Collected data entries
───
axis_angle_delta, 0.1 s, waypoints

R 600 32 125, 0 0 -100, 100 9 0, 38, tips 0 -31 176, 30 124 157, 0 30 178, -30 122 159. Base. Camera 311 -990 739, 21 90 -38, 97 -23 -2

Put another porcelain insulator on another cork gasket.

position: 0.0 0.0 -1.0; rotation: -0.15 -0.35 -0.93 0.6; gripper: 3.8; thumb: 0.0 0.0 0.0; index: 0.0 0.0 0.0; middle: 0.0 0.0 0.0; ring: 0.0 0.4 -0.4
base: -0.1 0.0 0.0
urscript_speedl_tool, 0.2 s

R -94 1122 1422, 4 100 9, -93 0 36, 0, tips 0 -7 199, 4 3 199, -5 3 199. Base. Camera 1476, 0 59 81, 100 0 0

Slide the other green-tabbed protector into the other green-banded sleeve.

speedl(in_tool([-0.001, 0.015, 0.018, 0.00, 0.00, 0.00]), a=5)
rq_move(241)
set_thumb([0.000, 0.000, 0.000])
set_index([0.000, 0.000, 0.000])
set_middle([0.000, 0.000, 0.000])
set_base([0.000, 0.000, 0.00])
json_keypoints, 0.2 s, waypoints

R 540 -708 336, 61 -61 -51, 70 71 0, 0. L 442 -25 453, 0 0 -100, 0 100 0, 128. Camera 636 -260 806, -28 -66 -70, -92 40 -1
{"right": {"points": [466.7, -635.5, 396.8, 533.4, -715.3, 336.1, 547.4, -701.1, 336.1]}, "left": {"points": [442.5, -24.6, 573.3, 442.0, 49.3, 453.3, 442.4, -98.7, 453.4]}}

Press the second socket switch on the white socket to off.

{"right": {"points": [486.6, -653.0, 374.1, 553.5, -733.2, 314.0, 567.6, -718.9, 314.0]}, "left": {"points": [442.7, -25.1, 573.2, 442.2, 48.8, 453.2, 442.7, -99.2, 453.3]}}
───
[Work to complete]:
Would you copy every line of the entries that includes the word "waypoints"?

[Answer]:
axis_angle_delta, 0.1 s, waypoints
json_keypoints, 0.2 s, waypoints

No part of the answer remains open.